The program is in its 80th year. Lahiri succeeds its former director, 2017-2019 U.S. Poet Laureate Tracy K. Smith, who was named chair of the Lewis Center for the Arts in July. The program has free public programming offered to the community, including the Althea Ward Clark W’21 Reading Series, the C.K. Williams Reading Series, the biennial Princeton Poetry Festival, and other readings and lectures.
“I am excited by the many authors working in languages other than English who are reading in our series this year, and we aim to bring more translated literature to campus as part of the Althea Ward Clark W’21 Reading Series,” says Lahiri. “I would also like to invite more author-translators, writers who do both. My other priority has been to organize more student involvement and engagement with our guest writers. Prior to each reading in the series, one or more of the writers have an informal tea with students to talk about their craft.”

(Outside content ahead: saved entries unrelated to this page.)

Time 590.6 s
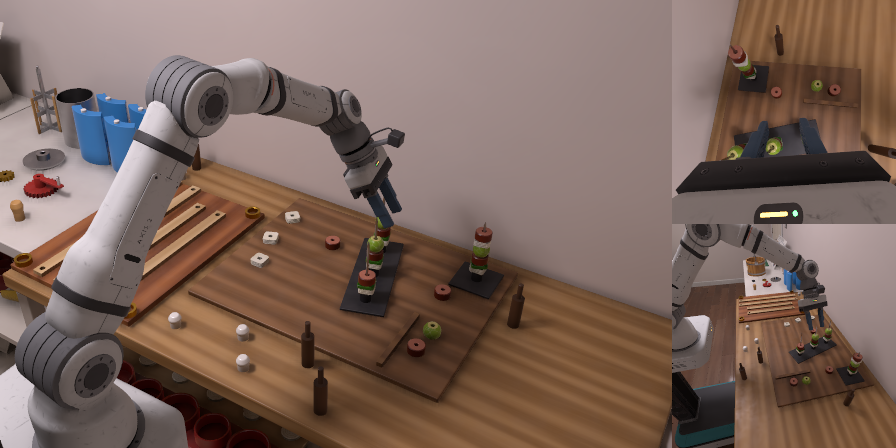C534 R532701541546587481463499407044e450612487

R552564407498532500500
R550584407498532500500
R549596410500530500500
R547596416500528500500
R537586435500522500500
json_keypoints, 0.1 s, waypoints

Lahiri also serves as associate faculty with the departments of Comparative Literature and French and Italian.
This fall she received an Andrew W. Mellon faculty stipend from the Princeton University Art Museum to teach a class on artist, painter, and writer Leonora Carrington. The idea was born from her discovery of Carrington’s writings in 2016, combined with the fact that the Princeton University Art Museum owns a number of her artworks. Two of Carrington’s works are now featured as part of the exhibit “States of Health: Visualizing Illness and Healing,” on view through February 2, 2020. The cross-disciplinary nature of the course “epitomizes the potential” of the creative writing program, Lahiri says, describing Carrington as someone who “crossed borders” in many ways.
“I love the Museum. I love this course!” says Lahiri. “Carrington’s migrations, the language shifts, the many changes she realized in her creative life are so inspiring. So far it’s been quite exciting to see how the students engage with her and her vision.”
Advice to Young Writers
“I hope it happens more,” she says of making connections with other academic disciplines, such as comparative literature and Italian. “I like to partner with the translation world and build bridges. One of the things I am most proud of is helping to institute the Translator in Residence program overseen by the Princeton Institute for International and Regional Studies.” Now in its third year, the position is currently held by Larissa Kyzer, who translated Kristin Eiríksdóttir’s book A Fist or a Heart from Icelandic to English.
Lahiri envisions more links between creative writing and other disciplines, such as a connection with playwriting. “Unusual pairings interest me. I taught a course about the author Primo Levi. I revere him deeply with every ounce of my being. He shows how one can be a chemist and a writer too. We read The Periodic Table, his hybrid coming of age book. I loved sharing that extraordinary work with my students.”
Continuing to bridge cultures, these days Italy and the Italian language and short story tradition excite her. “It is both an organic interest in ‘the other,’ and explains where I’ve always been coming from — outside. I was seeking something out but wasn’t sure what until I got there. I live in two worlds now, in Italy part of the time. In fact, this year part of me is always there because my son is finishing high school in Rome. I have a couple of homes, that is the nice thing about this job.”
Next semester she will teach a translation workshop and a class called Imitating Italians — a course she has taught in the past, but before the new book. Reading contemporary Italian masters, the class will explore a range of techniques, styles, and themes.
As she continues to bridge cultures, she has some basic advice for beginning writers: “Go to the library. Make that a fundamental part of who you are.”